Auffällig ist auch, dass der Terror der Hamas, die gezielte Ermordung israelischer Zivilisten, die monatelange Geiselnahme Unschuldiger, dass all das im hoch-moralischen Weltbild dieser Aktivisten nicht existiert. Ihre selektive Empörung spricht Bände. Die Unterdrückung von Frauen, Homosexuellen und Andersdenkenden in Gaza? Kein Thema. Die Verwendung humanitärer Hilfe durch die Hamas für militärische Zwecke? Kein Problem. Die systematische Indoktrinierung von Kindern mit Judenhass? Wird geflissentlich übersehen. Diese selektive Blindheit ist keine politische Haltung, sie ist eine Farce.
Dass Ägypten bei all dem auf Einhaltung von Verfahren und Genehmigungen besteht, ist nicht nur verständlich, sondern notwendig. Kein Staat der Welt, noch nicht einmal Deutschland, würde das Agieren ausländischer „Aktivisten“ in politisch sensiblen Regionen zulassen. Dass viele dieser Aktivisten bei der Einreise gestoppt oder festgenommen wurden, ist daher nicht Ausdruck von Unterdrückung, sondern Ausübung staatlicher Verantwortung.

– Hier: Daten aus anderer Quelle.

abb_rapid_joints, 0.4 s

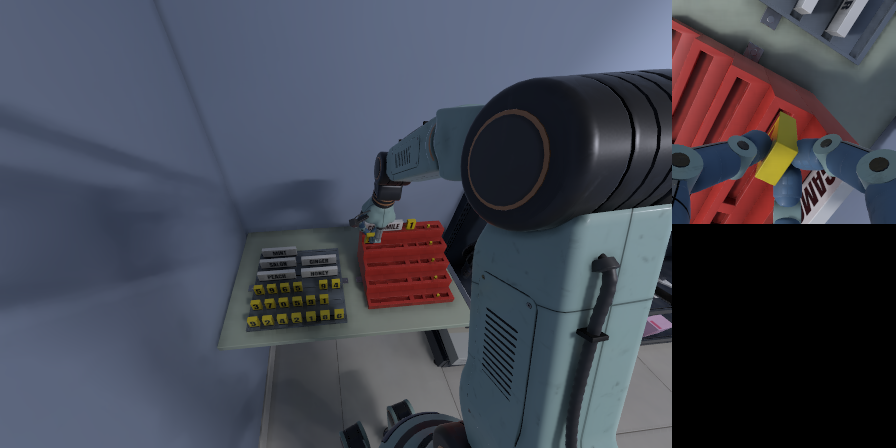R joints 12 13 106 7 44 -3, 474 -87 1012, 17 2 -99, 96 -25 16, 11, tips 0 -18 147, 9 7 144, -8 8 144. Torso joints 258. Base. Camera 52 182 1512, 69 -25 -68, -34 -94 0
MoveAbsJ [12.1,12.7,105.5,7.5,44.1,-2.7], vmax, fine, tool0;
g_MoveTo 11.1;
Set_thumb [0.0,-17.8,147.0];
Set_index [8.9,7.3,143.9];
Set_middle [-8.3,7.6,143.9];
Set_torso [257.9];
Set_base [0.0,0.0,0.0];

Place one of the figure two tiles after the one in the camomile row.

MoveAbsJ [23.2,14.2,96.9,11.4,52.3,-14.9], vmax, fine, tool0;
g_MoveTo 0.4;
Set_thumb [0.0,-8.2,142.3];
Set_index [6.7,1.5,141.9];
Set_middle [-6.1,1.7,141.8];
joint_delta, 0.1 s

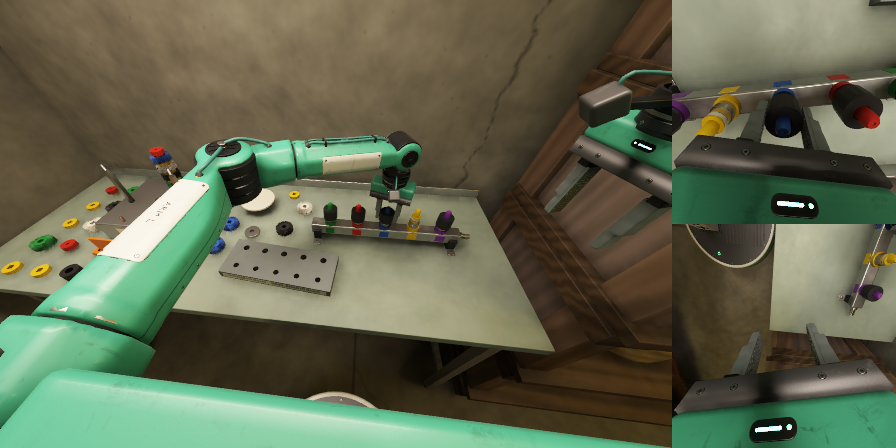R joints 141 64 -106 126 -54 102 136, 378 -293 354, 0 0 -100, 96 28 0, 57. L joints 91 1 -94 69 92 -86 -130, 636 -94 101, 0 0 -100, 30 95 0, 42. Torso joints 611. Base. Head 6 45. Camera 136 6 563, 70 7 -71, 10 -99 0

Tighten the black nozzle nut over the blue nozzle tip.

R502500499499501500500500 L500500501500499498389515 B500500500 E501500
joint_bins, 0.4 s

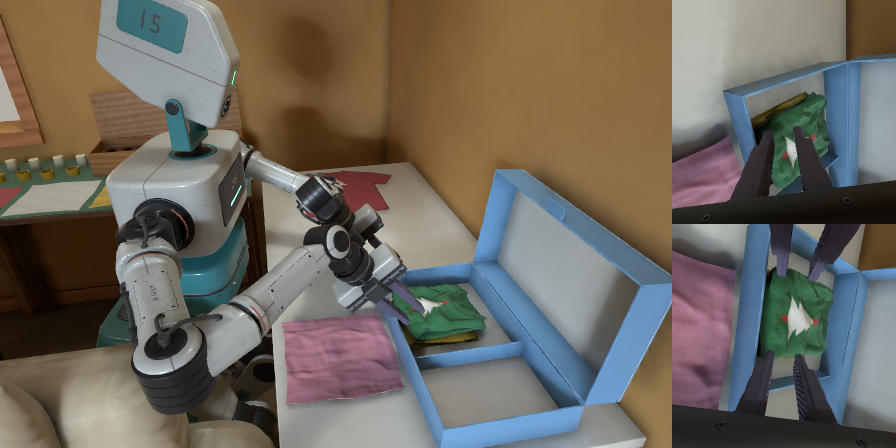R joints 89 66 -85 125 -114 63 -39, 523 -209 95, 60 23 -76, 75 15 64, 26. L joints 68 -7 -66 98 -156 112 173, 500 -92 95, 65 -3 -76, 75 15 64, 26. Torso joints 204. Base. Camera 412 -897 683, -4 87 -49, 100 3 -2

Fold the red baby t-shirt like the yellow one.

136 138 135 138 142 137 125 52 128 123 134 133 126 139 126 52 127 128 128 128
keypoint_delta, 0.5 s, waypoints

Tief blicken lässt, dass westliche Diplomaten sich nun „besorgt“ zeigen, dass ihren Staatsbürgern die Einreise verwehrt wurde. Man ist offenbar bereit, solange es den eigenen moralisch aufgeladenen Erzählungen dient, das Völkerrecht und die Souveränität befreundeter Staaten zu missachten.
Was sich in Ägypten abspielt, ist ein Spiegelbild des moralischen Verfalls westlicher Politik. Eine Jugend, die ihre eigene Kultur verachtet, sucht Erlösung im Nahen Osten. Schade, dass auch hier, wie bei vielen anderen Wahnvorstellungen, die Realität nicht mitspielt. Recht und Gesetz können nicht einer moralisch aufgeladenen Minderheit geopfert werden.